Kanish Chugh, head of distribution at ETF issuer ETF Securities, has released a short note on the crypto thematic. He says, “On the same day in February that Tesla announced it had invested US$1.5 billion in Bitcoin, the Federal Reserve of St Louis published a paper on DeFi that pointed to the potential benefits of financial infrastructure built on the Ethereum blockchain.”

  • Chugh marks this as the beginning of the true acceptance of cryptocurrencies. It allowed financial advisers such as Morgan Stanley to offer Bitcoin to its wealth management clients. Following this, the European Investment Bank raised €100 million with an issue of two-year bond tokens (or digital notes) on Ethereum.

    “Another milestone was the listing of cryptocurrency exchange operator Coinbase on the Nasdaq Exchange. The company had a US$100 billion market capitalisation at listing, underlining the value that the broader investment community now sees in the crypto market and its leading participants.

    One of the more surprising developments, says Chugh, was the decision of the government of El Salvador in September to accept Bitcoin as legal tender.

    Owing to the fast-paced nature of cryptocurrency, ETF Securities has partnered with crypto specialist investment manager 21Shares to develop cryptocurrency investment opportunities.

    Despite a few share corrections and Beijing’s crackdown on Bitcoin, 21Shares is confident on cryptocurrency’s outlook. The firm says, “overall, the year’s positive developments outweighed the uncertainty and volatility, pointing to strong expectation for the current year and beyond. 21Shares are optimistic about the future of this space because of the pace of innovation and the financial support entrepreneurs are receiving from venture capital (VC) firms and from a crowd-sourced network of talents and resources.
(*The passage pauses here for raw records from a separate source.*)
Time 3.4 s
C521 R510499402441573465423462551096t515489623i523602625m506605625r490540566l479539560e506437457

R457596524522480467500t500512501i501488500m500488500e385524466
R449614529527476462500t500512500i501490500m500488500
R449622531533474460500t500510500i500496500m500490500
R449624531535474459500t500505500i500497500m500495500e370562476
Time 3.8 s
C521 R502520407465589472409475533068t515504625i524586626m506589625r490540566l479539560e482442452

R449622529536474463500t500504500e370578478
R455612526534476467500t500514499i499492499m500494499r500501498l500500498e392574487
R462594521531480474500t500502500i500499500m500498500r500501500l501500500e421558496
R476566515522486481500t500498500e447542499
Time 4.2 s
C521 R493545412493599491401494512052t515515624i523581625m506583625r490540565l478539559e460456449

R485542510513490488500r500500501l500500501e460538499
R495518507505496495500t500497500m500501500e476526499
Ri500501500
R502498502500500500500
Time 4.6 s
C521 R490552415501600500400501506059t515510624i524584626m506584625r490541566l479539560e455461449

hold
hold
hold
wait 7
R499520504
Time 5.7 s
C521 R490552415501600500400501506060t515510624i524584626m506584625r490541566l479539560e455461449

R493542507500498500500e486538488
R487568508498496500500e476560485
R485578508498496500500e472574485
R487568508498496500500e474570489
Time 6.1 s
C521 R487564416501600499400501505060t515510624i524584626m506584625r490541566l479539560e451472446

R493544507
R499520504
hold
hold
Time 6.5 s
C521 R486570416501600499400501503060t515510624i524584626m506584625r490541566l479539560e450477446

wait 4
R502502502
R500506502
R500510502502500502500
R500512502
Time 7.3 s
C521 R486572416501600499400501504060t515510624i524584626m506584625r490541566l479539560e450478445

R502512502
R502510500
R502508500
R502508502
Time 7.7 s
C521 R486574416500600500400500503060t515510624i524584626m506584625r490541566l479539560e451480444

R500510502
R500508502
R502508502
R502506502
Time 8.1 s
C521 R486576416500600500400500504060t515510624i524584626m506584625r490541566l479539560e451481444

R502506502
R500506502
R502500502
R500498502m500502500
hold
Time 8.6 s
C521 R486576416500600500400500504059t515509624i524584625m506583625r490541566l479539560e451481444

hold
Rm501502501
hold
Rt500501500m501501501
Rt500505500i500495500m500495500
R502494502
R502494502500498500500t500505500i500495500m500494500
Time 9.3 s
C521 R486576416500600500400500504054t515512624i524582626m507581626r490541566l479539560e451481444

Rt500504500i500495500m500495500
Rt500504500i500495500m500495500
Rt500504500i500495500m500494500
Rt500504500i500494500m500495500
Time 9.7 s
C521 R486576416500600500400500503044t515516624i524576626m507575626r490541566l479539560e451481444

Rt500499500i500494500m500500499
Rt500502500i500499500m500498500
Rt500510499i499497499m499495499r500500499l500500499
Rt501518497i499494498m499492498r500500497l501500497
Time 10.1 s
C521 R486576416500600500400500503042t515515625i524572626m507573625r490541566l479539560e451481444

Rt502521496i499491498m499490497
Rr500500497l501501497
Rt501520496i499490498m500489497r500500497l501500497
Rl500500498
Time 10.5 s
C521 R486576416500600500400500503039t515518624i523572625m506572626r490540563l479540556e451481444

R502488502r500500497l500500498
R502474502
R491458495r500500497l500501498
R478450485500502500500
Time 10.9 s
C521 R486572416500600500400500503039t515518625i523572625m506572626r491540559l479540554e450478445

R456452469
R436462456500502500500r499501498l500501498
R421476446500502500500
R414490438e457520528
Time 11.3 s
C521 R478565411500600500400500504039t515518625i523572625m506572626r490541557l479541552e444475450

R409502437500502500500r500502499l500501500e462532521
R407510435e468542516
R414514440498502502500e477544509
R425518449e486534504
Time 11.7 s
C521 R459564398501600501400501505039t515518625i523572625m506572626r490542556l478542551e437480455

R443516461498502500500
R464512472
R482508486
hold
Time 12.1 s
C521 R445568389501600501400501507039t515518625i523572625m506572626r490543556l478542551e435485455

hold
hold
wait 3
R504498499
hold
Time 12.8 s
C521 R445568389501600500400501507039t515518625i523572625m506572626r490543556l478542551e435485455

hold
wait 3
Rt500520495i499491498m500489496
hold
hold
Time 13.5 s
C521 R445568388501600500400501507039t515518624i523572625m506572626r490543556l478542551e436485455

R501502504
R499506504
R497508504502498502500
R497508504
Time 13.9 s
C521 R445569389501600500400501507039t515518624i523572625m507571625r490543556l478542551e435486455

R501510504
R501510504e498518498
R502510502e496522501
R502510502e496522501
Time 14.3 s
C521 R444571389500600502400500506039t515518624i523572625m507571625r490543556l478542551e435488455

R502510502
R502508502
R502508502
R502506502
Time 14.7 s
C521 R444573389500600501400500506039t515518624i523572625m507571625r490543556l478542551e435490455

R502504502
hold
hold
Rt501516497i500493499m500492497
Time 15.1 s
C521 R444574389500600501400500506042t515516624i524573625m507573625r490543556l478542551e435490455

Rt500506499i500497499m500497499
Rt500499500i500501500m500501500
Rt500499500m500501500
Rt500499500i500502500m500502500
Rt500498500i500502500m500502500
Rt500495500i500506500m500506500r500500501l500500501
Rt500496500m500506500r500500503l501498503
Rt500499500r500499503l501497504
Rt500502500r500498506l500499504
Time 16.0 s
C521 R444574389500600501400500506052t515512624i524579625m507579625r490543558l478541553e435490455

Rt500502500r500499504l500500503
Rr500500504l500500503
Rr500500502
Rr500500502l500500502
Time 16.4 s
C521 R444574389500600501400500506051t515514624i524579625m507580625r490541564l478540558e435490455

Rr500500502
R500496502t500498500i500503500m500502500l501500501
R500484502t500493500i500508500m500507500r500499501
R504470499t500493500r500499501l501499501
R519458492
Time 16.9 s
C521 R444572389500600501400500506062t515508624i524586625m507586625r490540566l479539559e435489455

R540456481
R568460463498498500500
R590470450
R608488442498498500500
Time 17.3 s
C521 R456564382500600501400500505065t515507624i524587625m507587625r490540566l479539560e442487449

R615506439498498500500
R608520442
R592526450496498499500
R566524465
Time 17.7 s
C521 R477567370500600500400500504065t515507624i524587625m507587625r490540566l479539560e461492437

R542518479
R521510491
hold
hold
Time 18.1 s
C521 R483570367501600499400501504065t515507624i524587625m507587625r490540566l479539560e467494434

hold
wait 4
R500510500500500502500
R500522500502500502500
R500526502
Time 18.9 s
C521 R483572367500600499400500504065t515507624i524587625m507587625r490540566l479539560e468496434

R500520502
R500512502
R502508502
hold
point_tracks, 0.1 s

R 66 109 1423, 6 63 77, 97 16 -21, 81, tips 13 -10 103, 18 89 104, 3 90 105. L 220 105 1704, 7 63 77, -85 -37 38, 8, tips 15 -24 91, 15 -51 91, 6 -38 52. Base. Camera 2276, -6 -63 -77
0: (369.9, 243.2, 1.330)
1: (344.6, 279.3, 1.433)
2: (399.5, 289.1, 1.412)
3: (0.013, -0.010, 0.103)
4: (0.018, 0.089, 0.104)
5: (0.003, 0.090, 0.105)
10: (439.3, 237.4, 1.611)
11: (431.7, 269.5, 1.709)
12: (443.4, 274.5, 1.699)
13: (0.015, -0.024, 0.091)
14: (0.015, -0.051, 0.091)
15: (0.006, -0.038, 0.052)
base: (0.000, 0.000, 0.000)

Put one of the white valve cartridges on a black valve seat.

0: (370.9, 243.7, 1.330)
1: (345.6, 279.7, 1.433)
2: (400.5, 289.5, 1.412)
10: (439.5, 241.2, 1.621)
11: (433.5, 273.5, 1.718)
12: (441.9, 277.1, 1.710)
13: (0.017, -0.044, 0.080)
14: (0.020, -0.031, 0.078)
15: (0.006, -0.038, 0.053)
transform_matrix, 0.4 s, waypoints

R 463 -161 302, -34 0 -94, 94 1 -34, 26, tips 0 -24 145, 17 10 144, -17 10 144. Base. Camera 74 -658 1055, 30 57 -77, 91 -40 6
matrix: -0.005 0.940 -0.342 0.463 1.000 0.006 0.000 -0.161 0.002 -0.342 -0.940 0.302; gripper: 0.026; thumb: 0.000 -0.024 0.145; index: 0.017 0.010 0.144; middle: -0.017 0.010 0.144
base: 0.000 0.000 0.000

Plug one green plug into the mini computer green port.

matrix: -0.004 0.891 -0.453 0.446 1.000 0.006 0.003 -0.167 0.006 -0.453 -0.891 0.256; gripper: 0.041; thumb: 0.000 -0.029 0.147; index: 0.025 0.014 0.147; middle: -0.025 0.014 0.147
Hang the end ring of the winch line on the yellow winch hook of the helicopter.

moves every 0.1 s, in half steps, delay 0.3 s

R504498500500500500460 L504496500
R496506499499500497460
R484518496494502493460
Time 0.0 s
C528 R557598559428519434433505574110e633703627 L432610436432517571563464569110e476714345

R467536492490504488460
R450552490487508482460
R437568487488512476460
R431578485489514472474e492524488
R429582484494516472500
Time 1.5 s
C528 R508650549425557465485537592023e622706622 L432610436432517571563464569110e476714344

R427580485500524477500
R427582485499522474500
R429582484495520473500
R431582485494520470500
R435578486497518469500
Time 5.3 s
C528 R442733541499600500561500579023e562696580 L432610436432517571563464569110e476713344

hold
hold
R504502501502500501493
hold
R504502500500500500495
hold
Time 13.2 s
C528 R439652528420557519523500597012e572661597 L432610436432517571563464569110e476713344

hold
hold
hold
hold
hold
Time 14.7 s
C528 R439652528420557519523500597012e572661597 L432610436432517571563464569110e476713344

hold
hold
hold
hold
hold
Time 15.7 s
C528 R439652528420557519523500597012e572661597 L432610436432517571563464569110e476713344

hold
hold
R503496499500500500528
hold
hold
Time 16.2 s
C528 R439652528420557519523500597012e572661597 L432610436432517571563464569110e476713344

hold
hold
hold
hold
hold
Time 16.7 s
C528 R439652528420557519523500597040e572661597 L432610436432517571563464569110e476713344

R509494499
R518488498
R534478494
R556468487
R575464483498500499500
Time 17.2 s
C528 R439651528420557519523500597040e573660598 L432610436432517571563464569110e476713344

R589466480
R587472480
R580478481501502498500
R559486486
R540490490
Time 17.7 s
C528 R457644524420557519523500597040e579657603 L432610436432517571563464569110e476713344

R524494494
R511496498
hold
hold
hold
A good indication of this new era is the amount of VC investment in the industry, which increased 300% last year.”

    The specialist crypto investment manager is tipping DeFi (decentralised finance) applications, i.e. blockchain-based financial infrastructure built on smart contract platforms, will begin to replace traditional financial services, bypassing centralised institutions.

    21Shares is so confident on this exciting industry that it says “new marketplaces are emerging in this sector, including Fractional, which allows owners of NFTs to sell a fraction of their artwork at an affordable price. 21 Shares also expects to see greater interoperability across blockchains in the year ahead, improving user experience and unlocking a range of new services.”